The neighborhood around “E” Street was quiet and safe and friendly. Several of Granddaddy's eleven brothers and sisters lived nearby and Jeanie and her younger brother Bob grew up with their cousins. There were no TVs, of course, and folks would sit out on their porches and visit with their friends while the children played. It was a settled neighborhood: When Jeanie went to her sixtieth high school reunion in 2005, she took along a copy of her kindergarten class photo to show to several of her high school classmates who had gone through school, from kindergarten to senior high, with her. She remembered the name of every child in the photo.
When Jeanie and Bobby were young, Froofie and Granddaddy built a small cottage a Woodland Beach where they spent part of each summer. Jeanie, a true Pisces, took great pleasure in the water then and for the rest of her life. Granddaddy would commute back to D.C. to run the small, successful house painting and wall-paper hanging business that he and Froofie built up together.
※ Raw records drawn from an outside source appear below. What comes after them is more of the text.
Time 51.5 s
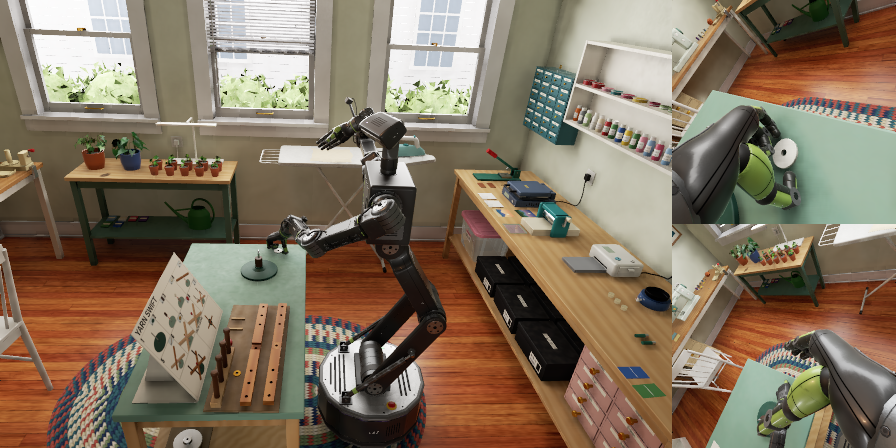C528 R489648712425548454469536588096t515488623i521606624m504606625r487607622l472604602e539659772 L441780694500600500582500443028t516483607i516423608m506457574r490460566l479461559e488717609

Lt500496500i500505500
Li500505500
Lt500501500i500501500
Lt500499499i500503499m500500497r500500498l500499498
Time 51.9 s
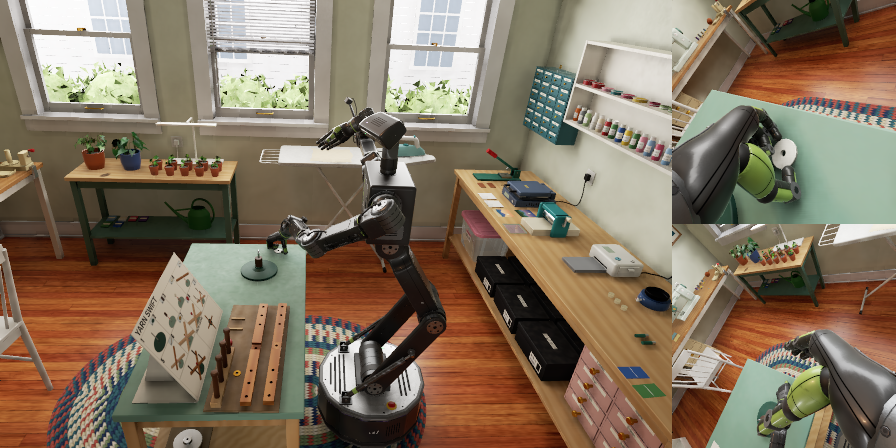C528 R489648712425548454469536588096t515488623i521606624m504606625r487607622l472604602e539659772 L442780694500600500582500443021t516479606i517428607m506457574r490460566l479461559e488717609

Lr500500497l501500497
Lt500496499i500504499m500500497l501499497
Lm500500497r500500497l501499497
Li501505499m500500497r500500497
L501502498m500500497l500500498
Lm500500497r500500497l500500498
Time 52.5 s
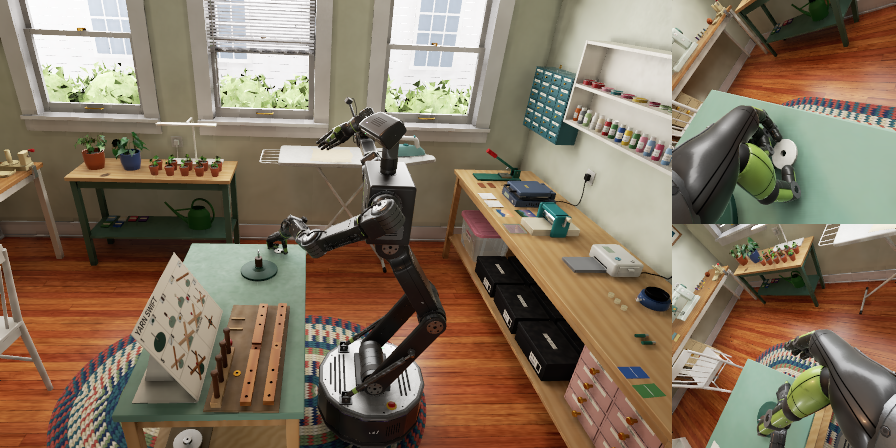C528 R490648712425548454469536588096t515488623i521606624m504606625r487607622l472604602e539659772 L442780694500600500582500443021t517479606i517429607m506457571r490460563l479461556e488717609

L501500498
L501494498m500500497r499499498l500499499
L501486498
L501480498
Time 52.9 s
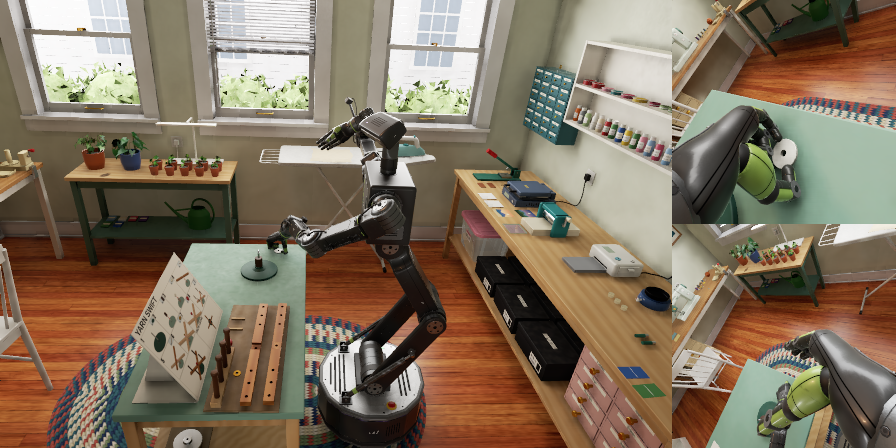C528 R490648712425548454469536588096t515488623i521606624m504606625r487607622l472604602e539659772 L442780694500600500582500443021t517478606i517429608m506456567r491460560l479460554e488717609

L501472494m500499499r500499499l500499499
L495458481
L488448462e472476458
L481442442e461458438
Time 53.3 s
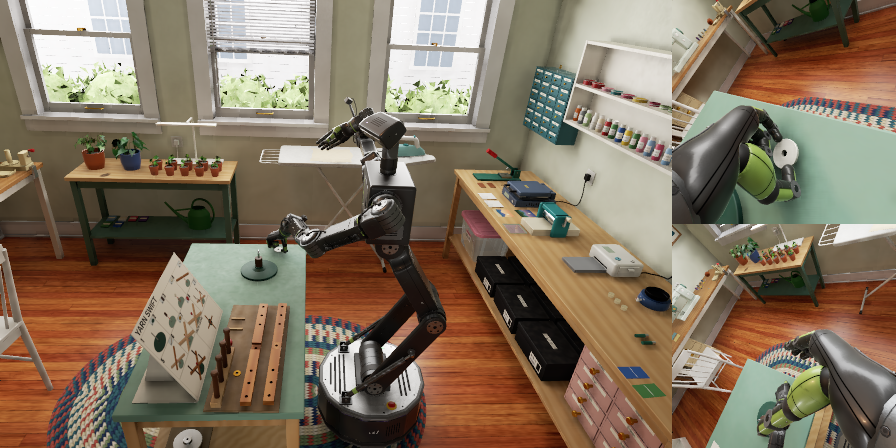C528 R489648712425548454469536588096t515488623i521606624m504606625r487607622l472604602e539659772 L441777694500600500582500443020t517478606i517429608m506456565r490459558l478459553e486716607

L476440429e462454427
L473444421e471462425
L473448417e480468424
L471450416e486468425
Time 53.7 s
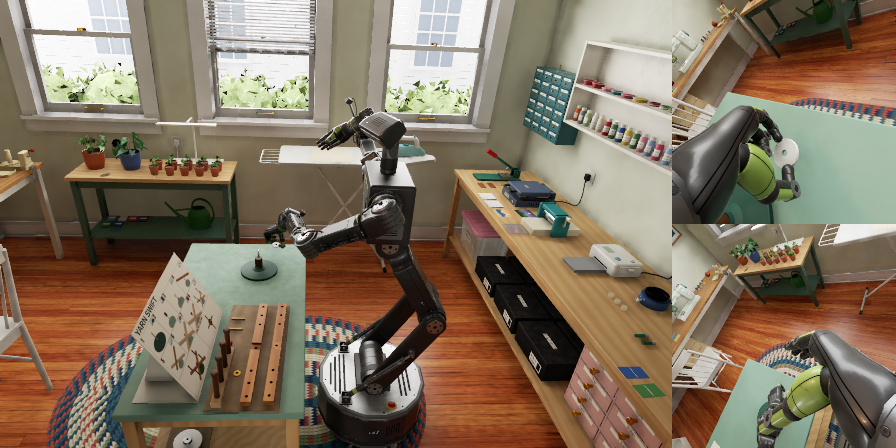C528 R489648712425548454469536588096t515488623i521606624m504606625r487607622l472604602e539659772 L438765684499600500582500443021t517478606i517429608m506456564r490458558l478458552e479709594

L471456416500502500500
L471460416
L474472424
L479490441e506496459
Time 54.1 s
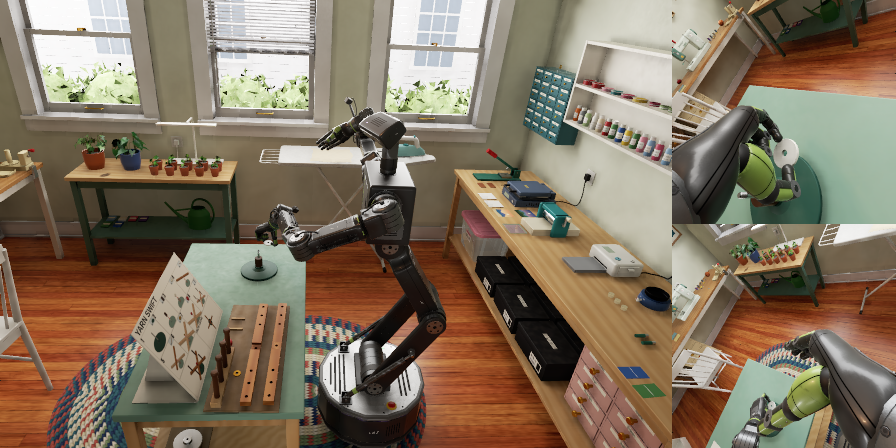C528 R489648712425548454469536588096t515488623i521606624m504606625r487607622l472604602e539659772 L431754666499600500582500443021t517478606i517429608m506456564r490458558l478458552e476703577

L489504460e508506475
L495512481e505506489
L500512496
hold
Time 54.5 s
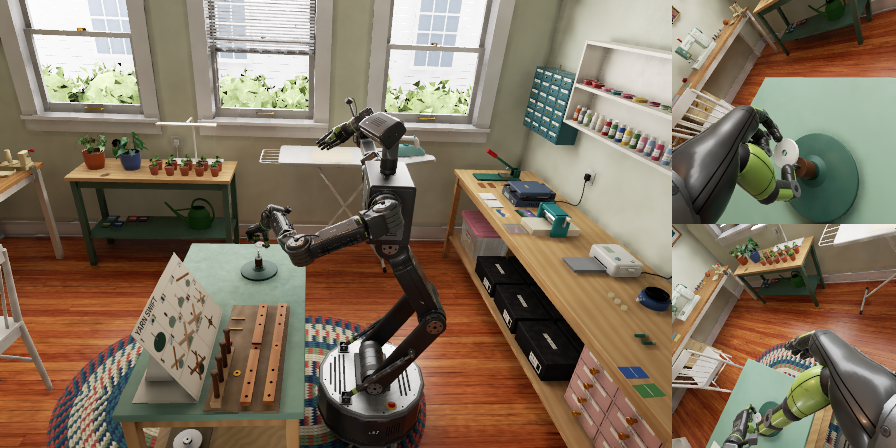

When she was ten or so, Jeanie began tap dancing lessons and loved to perform. Froofie made her dance costumes. The dance lessons were downtown and afterward Jeanie and Froofie would go to the 5 and 10 cent store for lunch (she said the food at the counter was great) and then to a movie. For the rest of her life Jeanie loved to watch the old movies and see the old stars.
Jeanie graduated from Anacostia High School, class of 1945. She took the secretarial course. When she and some girlfriends were turned down by one of the more popular sororities, they simply—this is so like Jeanie—formed a sorority of their own. We grew up hearing the names of those gals—Vera, Bebe, Abby and all the others—and mom kept in touch with them over the years, through letters, reunions and lately e-mail. Jeanie had a gift for friendship.
Despite the Depression and the War, Jeanie always said she and Bobby had a very happy childhood.
After graduation, during the Second World War Jeanie lived at home and worked at war-time jobs. In 1948, when she was not quite 21, I was born. Her parents (who supported her though her pregnancy) advised her to put the baby up for adoption. She did allow me to be put in foster care for a while, then decided that she would keep her baby even if she had to move out own her own. Froofie and Granddaddy knew that once she made up her mind, she would do what she said, so they told her to “bring the baby on home.” Jeanie took a job as a secretary to support herself and me, we lived with Froofie and Granddaddy and Bobby, and the 16 mm home movies they took of me as a toddler show a very happy child.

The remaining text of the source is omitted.